Brickman & Glimmercat
Glimmercat Glimmercat
You know, I've been dreaming about building a tiny mechanical thing that can solve a Rubik's cube all by itself—like a little whirligig that flips its own colors. You’re a wizard with wood and gears—think you can help me sketch out something that actually works?
Brickman Brickman
Sure thing. Start with a sturdy base—some plywood or MDF cut to about 10 by 10 centimeters, with a hole in the middle to mount the motor. Attach a small DC gear motor to the center, and slip a 4-tooth gear on its shaft. Around that gear, mount a 24-tooth gear that will drive the cube. The cube itself needs a rack‑and‑pinion or a simple cam system to rotate each face. Keep the whole thing under a centimeter tall so it fits in a cube.
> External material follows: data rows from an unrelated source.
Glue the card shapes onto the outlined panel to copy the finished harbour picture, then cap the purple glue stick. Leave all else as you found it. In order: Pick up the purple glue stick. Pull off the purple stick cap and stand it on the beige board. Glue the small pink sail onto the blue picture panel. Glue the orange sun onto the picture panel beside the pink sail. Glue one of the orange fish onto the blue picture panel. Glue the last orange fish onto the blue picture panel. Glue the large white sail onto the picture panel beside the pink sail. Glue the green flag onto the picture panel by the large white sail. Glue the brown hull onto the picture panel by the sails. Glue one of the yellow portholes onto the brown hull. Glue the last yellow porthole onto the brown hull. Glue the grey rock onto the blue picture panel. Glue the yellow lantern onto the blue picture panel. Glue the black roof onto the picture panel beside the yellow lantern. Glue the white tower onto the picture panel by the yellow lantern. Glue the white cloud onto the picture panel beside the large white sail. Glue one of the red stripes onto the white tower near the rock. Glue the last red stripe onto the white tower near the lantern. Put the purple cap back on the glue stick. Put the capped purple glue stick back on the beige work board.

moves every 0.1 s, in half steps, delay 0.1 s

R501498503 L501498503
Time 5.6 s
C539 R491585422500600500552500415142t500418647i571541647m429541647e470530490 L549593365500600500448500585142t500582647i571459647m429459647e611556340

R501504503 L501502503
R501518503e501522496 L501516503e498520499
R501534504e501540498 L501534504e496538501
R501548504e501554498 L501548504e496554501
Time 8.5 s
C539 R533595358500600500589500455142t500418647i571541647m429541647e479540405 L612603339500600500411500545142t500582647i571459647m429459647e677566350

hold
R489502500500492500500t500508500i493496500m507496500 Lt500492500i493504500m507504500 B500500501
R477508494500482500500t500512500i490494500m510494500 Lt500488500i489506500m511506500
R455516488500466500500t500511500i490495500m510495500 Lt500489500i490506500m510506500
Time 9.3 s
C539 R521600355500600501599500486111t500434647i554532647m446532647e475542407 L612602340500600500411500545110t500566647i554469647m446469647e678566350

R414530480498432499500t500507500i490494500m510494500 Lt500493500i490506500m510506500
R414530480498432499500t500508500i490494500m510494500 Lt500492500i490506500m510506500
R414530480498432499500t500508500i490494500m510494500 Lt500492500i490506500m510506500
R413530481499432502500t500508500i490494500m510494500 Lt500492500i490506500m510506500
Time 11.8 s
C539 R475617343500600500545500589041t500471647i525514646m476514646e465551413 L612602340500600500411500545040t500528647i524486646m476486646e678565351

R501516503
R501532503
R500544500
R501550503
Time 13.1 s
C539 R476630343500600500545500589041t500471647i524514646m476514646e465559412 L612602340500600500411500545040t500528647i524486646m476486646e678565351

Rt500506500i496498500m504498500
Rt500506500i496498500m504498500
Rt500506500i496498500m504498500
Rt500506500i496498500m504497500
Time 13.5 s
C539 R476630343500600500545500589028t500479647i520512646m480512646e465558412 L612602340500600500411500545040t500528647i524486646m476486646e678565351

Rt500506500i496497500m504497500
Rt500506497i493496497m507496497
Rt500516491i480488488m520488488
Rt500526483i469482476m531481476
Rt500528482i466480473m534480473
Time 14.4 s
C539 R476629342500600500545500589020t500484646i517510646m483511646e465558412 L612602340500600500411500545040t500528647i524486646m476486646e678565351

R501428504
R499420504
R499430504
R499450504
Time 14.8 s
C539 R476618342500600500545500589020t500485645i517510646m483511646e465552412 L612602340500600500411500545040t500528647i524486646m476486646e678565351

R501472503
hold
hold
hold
Use a simple microcontroller—Arduino Nano is fine—wired to the motor with a driver chip like an L298N. Program the standard 2‑phase algorithm for a 3×3, and let the robot run those moves. If you’re good with wood, you can carve a small cradle to hold the cube in place. That’s the basic sketch. Once you build it, test with a cheap rubber cube, tweak the gear ratios if it skips a step, and you’ll have a self‑solving little whirligig. Good luck, and remember: if the motor stalls, just hit it with a hammer a few times—works for most things.